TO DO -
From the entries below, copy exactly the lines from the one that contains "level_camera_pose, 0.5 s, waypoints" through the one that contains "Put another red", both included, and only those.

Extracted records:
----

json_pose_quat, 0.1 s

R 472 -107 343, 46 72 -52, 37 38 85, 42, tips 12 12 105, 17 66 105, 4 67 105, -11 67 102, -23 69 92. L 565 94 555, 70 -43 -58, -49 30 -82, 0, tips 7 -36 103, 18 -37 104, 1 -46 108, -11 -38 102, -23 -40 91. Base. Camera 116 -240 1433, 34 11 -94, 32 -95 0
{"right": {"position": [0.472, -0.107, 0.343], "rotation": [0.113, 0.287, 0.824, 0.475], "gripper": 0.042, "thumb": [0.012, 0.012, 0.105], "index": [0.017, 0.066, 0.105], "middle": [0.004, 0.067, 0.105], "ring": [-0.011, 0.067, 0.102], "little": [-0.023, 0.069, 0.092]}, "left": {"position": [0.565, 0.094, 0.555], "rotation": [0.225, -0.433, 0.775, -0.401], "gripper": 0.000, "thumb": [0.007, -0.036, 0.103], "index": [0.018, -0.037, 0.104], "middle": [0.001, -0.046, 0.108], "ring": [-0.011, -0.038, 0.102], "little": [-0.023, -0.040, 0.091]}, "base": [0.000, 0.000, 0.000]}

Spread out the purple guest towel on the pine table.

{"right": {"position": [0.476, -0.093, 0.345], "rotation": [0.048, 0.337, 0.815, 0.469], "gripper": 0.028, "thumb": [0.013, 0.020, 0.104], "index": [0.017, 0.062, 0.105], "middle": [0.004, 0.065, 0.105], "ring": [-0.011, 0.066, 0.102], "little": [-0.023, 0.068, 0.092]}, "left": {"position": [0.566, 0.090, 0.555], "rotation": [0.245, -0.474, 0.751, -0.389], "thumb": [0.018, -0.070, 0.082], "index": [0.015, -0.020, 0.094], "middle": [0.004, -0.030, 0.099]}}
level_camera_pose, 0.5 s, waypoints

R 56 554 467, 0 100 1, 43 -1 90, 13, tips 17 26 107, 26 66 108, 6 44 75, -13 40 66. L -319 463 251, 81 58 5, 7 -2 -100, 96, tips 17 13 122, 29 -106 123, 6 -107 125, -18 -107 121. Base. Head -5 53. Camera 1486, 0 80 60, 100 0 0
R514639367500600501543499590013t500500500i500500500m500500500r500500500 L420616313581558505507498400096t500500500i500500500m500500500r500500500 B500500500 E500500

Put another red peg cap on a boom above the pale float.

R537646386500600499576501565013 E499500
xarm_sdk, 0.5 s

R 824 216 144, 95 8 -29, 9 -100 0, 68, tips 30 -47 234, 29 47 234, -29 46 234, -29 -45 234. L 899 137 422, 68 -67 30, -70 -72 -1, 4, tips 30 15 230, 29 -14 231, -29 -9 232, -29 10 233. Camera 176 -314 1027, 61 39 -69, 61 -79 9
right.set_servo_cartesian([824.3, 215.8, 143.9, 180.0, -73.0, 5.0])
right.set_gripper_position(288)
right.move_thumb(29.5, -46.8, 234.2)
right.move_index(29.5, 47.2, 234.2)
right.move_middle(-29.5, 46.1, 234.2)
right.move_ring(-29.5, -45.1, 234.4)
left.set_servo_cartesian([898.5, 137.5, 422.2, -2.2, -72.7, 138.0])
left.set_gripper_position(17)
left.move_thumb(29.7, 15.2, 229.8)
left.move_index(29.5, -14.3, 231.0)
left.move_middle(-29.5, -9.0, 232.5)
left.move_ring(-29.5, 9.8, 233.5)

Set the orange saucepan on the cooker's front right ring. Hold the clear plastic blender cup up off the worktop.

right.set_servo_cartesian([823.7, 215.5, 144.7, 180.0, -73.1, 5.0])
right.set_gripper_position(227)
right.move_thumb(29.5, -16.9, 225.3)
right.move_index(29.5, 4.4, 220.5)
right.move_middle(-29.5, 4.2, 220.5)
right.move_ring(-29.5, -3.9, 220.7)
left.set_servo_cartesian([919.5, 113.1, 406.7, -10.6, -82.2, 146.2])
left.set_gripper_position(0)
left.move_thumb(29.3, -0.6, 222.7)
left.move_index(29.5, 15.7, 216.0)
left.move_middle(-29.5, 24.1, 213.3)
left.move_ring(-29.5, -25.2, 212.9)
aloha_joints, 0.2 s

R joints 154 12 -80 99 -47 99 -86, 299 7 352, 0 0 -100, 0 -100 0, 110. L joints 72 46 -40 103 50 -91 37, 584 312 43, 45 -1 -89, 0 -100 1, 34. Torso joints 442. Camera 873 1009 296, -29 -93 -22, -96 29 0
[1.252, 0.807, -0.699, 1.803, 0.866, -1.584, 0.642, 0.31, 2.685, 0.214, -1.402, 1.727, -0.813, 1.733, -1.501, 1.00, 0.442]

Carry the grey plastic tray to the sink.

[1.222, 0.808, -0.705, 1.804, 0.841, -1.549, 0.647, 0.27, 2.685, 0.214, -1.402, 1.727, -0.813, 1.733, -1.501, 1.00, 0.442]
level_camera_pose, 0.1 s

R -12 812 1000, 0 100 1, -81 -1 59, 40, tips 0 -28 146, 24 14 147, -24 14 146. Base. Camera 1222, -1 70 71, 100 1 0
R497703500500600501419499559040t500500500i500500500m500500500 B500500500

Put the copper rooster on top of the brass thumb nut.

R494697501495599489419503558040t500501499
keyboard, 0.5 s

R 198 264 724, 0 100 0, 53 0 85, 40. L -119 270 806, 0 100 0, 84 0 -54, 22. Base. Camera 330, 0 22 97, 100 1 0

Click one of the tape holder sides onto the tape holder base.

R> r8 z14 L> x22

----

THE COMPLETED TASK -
level_camera_pose, 0.5 s, waypoints

R 56 554 467, 0 100 1, 43 -1 90, 13, tips 17 26 107, 26 66 108, 6 44 75, -13 40 66. L -319 463 251, 81 58 5, 7 -2 -100, 96, tips 17 13 122, 29 -106 123, 6 -107 125, -18 -107 121. Base. Head -5 53. Camera 1486, 0 80 60, 100 0 0
R514639367500600501543499590013t500500500i500500500m500500500r500500500 L420616313581558505507498400096t500500500i500500500m500500500r500500500 B500500500 E500500

Put another red peg cap on a boom above the pale float.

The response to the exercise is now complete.